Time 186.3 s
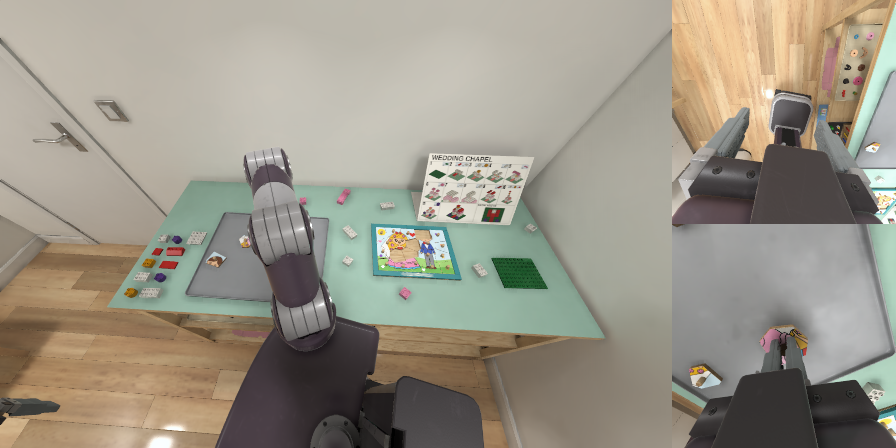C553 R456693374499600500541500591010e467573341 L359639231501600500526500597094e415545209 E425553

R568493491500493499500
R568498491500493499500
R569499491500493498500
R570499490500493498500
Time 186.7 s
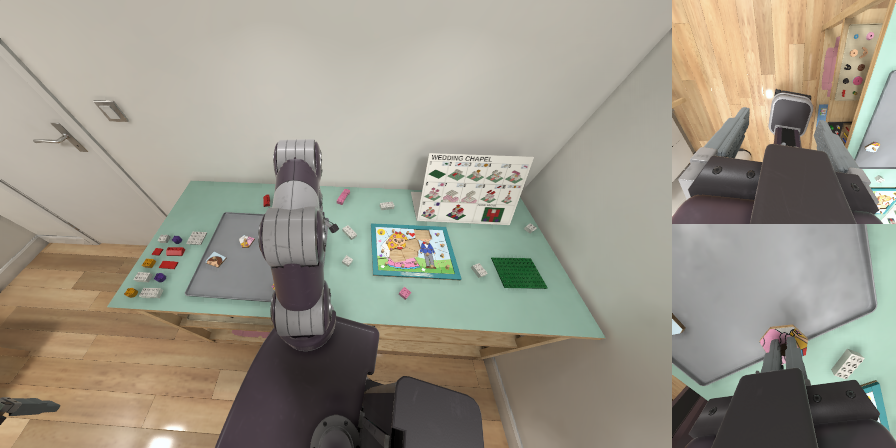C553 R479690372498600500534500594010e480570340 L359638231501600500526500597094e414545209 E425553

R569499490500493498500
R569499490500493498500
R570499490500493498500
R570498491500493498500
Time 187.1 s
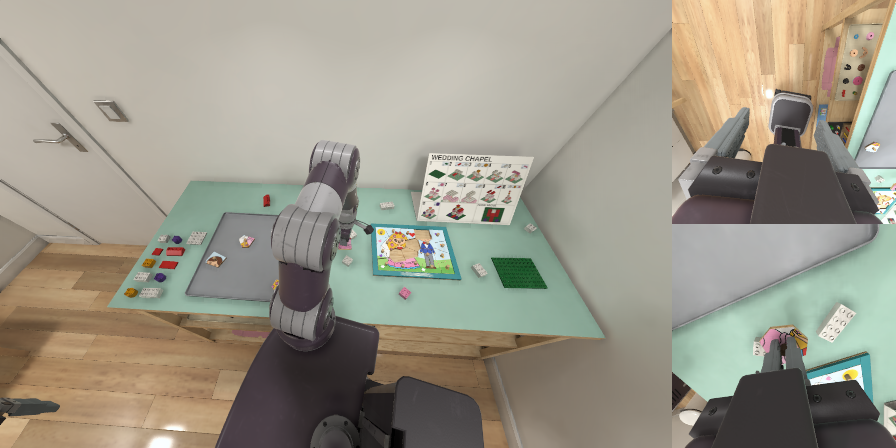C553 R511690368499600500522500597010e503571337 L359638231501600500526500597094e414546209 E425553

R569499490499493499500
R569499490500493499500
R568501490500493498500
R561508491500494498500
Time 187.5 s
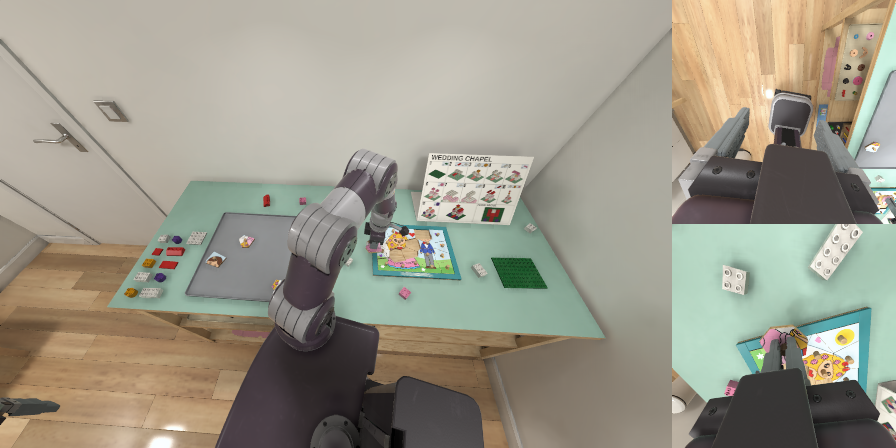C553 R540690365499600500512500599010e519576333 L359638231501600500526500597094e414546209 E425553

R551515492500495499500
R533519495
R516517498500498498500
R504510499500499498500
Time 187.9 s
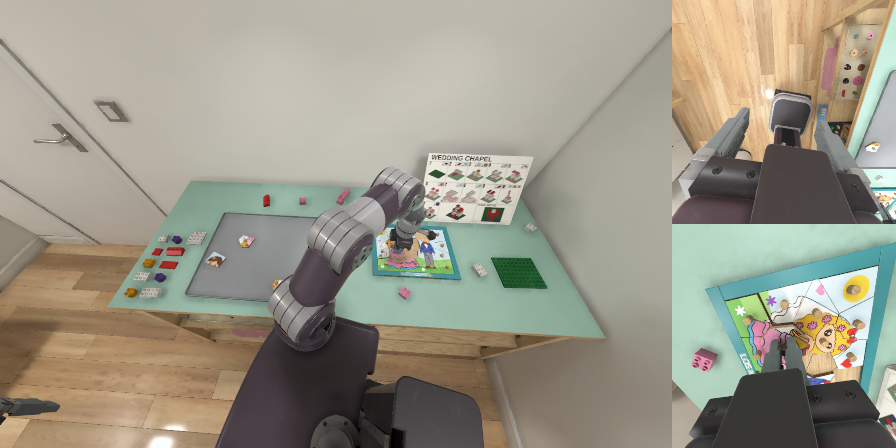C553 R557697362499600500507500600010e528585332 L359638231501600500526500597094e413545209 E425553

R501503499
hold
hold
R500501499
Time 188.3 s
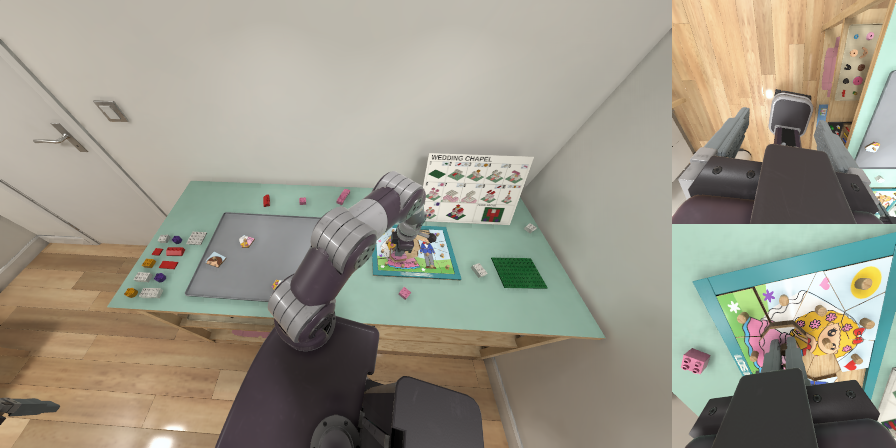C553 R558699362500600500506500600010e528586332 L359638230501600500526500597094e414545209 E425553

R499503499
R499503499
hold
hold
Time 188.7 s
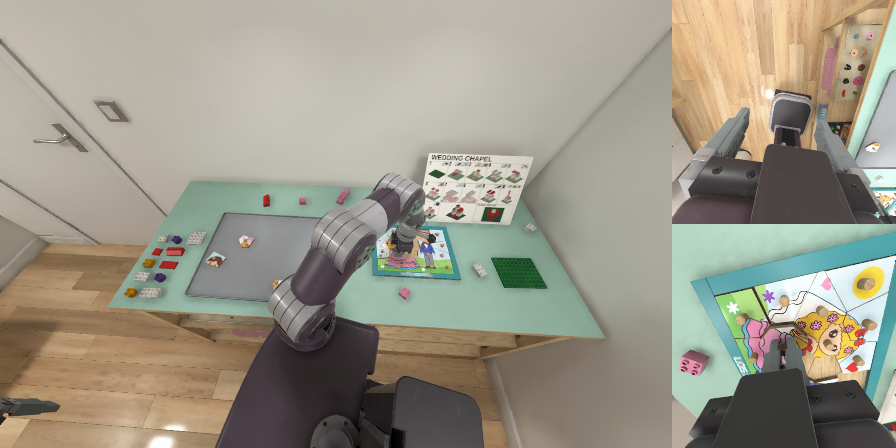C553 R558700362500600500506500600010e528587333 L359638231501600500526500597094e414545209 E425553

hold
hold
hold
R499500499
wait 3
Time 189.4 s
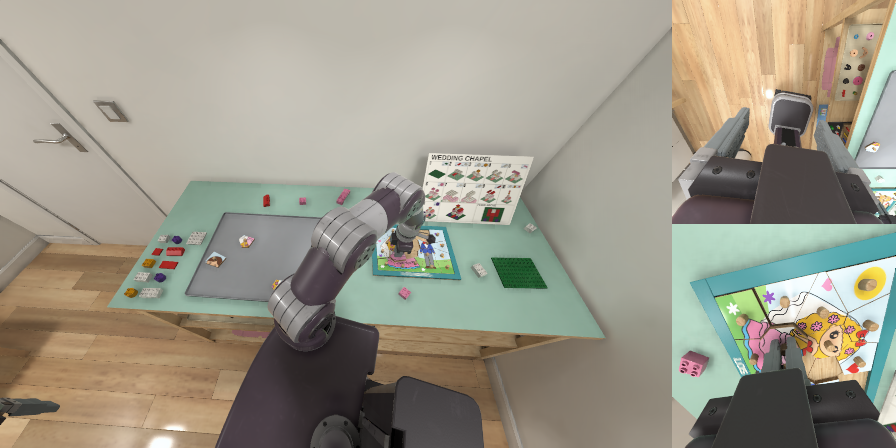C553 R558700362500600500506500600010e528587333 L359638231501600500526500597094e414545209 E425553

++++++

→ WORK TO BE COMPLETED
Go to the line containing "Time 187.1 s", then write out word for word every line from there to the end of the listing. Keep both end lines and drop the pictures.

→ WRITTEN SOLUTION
Time 187.1 s
C553 R511690368499600500522500597010e503571337 L359638231501600500526500597094e414546209 E425553

R569499490499493499500
R569499490500493499500
R568501490500493498500
R561508491500494498500
Time 187.5 s
C553 R540690365499600500512500599010e519576333 L359638231501600500526500597094e414546209 E425553

R551515492500495499500
R533519495
R516517498500498498500
R504510499500499498500
Time 187.9 s
C553 R557697362499600500507500600010e528585332 L359638231501600500526500597094e413545209 E425553

R501503499
hold
hold
R500501499
Time 188.3 s
C553 R558699362500600500506500600010e528586332 L359638230501600500526500597094e414545209 E425553

R499503499
R499503499
hold
hold
Time 188.7 s
C553 R558700362500600500506500600010e528587333 L359638231501600500526500597094e414545209 E425553

hold
hold
hold
R499500499
wait 3
Time 189.4 s
C553 R558700362500600500506500600010e528587333 L359638231501600500526500597094e414545209 E425553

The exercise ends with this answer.